He’s an Alice Cooper fan, and you can put that in ink


Jeremy Caughey is a huge Alice Cooper fan.

His Boardman home has two full rooms filled with nothing but memorabilia of the rock star.

There are vinyl albums (including a Japanese version of “Muscle of Love”], posters, buttons, sheet music, action figures, lunch boxes, trading cards, autographs, magazine clippings, mannequins, teddy bears and just about anything that can be imprinted, from shot glasses to golf balls to poker chips.

Autographs adorn album sleeves and other items. He even has the original handwritten lyric sheet for the song “Freedom,” torn from a notebook. It’s prominently displayed inside a glass-covered wall mounting.

Caughey is more than just a fan. As his business card notes, he’s a collector of all things Cooper — who, incidentally, was nominated for the Rock and Roll Hall of Fame last week. Caughey said he’ll offer a loan of his collection to the museum if it decides to put together an exhibition.

When I visited Caughey last week, he answered the door wearing a “Love It to Death” T-shirt, commemorating Cooper’s 1971 album. As he showed off his collection, he opened a closet to reveal a rack of at least a hundred concert T-shirts. “I will buy two of the same shirt,” he said. “One to wear and one to save.”
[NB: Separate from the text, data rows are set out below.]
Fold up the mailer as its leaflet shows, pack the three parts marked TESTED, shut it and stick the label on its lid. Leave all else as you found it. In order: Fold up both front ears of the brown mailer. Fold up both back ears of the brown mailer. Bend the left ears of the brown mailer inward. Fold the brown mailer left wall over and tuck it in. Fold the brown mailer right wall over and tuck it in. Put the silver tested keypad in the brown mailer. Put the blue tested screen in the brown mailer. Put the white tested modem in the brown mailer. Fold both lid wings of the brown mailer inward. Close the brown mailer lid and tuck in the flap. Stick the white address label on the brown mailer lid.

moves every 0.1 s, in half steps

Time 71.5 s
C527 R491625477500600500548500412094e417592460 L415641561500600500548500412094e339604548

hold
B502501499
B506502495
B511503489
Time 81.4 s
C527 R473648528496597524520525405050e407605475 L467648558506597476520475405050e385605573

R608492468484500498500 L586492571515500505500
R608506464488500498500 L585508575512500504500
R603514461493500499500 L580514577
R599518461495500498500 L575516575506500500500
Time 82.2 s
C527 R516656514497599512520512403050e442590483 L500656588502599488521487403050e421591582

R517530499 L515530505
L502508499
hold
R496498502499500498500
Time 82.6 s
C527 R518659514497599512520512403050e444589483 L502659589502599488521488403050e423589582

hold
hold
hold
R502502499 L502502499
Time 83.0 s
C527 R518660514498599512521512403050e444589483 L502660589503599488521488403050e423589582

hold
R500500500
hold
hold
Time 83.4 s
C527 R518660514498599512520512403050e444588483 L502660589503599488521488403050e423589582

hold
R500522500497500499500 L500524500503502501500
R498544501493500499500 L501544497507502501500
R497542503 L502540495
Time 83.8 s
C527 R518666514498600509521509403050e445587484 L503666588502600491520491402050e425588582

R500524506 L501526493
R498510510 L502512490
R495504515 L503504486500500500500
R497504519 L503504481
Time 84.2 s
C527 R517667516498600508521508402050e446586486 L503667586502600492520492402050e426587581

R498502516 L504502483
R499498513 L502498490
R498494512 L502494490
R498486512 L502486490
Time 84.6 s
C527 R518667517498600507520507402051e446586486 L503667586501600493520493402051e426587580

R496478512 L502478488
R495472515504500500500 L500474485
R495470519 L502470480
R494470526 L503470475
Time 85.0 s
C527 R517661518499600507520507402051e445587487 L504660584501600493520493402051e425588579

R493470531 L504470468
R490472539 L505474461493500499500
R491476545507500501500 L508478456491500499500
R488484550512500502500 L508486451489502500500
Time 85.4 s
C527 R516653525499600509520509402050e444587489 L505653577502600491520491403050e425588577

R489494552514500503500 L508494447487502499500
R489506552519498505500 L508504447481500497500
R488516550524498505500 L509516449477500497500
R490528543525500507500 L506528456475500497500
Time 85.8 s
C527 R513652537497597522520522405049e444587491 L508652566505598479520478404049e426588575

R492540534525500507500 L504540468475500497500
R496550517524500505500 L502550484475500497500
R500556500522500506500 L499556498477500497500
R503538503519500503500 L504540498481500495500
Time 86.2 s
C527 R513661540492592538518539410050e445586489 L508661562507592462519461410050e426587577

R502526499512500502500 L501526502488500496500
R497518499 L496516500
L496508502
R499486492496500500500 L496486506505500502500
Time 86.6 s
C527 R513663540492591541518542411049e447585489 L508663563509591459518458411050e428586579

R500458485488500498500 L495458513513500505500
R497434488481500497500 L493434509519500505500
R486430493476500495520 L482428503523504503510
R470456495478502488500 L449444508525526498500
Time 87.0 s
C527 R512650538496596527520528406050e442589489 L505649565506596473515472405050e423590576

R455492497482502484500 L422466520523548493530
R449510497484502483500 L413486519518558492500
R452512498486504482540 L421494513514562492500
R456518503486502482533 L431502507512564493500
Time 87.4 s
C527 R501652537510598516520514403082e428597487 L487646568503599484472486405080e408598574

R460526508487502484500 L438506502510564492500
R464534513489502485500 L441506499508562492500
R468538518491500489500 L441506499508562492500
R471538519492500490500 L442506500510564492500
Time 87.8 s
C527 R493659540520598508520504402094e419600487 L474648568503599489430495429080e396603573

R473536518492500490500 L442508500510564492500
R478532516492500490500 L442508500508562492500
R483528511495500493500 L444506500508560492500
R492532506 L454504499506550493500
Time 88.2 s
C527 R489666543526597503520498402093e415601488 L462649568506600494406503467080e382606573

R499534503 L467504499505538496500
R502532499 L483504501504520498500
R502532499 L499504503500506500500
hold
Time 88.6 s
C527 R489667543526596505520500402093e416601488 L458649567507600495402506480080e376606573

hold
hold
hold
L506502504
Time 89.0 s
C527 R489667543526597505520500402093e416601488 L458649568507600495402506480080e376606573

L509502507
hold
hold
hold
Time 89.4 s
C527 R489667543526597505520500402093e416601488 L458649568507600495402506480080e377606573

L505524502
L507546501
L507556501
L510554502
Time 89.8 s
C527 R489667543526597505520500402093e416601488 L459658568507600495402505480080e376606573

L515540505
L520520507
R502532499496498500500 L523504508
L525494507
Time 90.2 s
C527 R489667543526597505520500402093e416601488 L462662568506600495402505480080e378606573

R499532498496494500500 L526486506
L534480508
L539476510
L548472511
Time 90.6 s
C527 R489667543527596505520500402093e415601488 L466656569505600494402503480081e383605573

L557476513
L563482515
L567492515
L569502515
The 37-year-old tattoo artist — he works at Artistic Dermagraphics in Boardman — has met Cooper about 30 or 40 times over the years and has seen him in concert more than a hundred times throughout the country.

Caughey’s first Cooper concert was a 1986 show in Pittsburgh. The first time he met his idol came in 2000. “I had met [Cooper’s] assistant at a concert once, and he kept seeing me at the shows,” said Caughey. “At one concert, in Toledo, the assistant tapped me on the shoulder and gave me a backstage pass.”

Of course, he’ll be at Saturday’s concert at Covelli Centre in Youngstown — and he also has a backstage pass.

(Trivia question: Has Alice Cooper ever played Youngstown before? Yes, on July 16, 2003, at the old B & B Backstage amphitheater in Boardman).

Caughey has tattoos all over his body, but one of his favorites is a baby’s head logo from the “Billion Dollar Babies” album. He showed it to Cooper once after a concert years ago and got a typically funny Cooper response: “He said, ‘Now I feel bad because I don’t have a tattoo of you,’” said Caughey.

The memorabilia collection keeps growing — and the Internet makes it all the easier. His customers at Artistic Dermagraphics have even taken to buying items for him if they spot a good piece.

A native of Bessemer, Pa., Caughey got hooked on Cooper in 1986 when he was 12. He loved Halloween and rock ’n’ roll. Alice Cooper, of course, embodied both. The rocker was the first to merge horror and theatricalism into his stage show — guillotines and lots of blood — and for the young Caughey, it proved an irresistible draw.

Caughey said he still loves Halloween and rock ’n’ roll. And his appreciation of Alice Cooper has only grown over the years.